Preferably, in order to simplify the construction of the device, the guide
plate is
attached directly to the nozzle body. In particular, this thereby enables the
guide
plate and the nozzle body to be moved as a unit. Hereby, the guide plate is
preferably attached to the nozzle body above the nozzles in order to avoid
having
attachment elements in the space below the nozzles which could affect the
homogeneity of the liquid film on the guide plate.
Preferably, in order to prevent the liquid issuing from the nozzles moving
upwardly
between the guide plate and the nozzle body and thus possibly impairing the
homogeneity of the liquid film, provision is preferably made for a seal to be
located
above the nozzles between the nozzle body and the guide plate. Preferably, a
recess is provided in the nozzle body, said recess having a complementary
shape
to that of the seal. A secure arrangement and adequate retention of the seal
are
thereby ensured.
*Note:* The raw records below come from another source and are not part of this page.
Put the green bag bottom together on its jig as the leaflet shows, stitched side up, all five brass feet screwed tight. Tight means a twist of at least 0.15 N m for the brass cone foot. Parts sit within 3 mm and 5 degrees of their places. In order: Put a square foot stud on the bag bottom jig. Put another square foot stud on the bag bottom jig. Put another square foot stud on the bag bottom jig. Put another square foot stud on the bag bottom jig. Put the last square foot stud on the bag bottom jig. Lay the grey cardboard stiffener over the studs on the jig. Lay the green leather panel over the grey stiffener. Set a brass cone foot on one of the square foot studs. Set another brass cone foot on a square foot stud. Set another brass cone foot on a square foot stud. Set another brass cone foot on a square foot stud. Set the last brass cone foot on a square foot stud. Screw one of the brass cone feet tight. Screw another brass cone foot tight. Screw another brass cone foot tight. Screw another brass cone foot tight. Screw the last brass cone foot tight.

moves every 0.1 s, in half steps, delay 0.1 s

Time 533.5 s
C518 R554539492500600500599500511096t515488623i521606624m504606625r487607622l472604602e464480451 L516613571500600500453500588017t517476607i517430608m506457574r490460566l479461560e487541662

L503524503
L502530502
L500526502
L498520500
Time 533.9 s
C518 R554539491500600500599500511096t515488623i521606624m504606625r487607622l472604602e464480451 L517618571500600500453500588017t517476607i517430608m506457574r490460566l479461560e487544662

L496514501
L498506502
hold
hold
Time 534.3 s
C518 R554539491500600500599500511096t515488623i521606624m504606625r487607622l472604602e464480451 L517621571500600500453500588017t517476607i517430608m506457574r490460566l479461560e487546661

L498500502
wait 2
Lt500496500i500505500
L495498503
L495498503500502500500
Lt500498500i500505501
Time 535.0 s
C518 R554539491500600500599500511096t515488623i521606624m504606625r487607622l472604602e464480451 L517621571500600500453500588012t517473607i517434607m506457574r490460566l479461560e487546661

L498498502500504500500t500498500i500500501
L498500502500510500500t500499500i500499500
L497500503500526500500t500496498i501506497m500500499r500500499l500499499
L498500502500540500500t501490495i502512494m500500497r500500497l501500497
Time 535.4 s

Preferably, the seal has a round cross section.
In accordance with a particularly preferred embodiment of the invention, the
nozzles are formed by straight passages in the nozzle body, whereby, in terms
of
height, the inlet ends of the passages lie below the outlet ends thereof. This
arrangement thus prevents liquid from dripping from the nozzles and thereby
producing bubbles in the liquid system when the device is not in operation
i.e. when
there is no flow of liquid. Such bubbles would adversely affect the process of
continuously and completely wetting the surface of the substrate. Preferably,
the
inlet ends of the nozzles flow into a common distributor line which has a
substantially larger cross section than the respective nozzles. A
substantially
uniform speed of flow through all the nozzles is thereby ensured.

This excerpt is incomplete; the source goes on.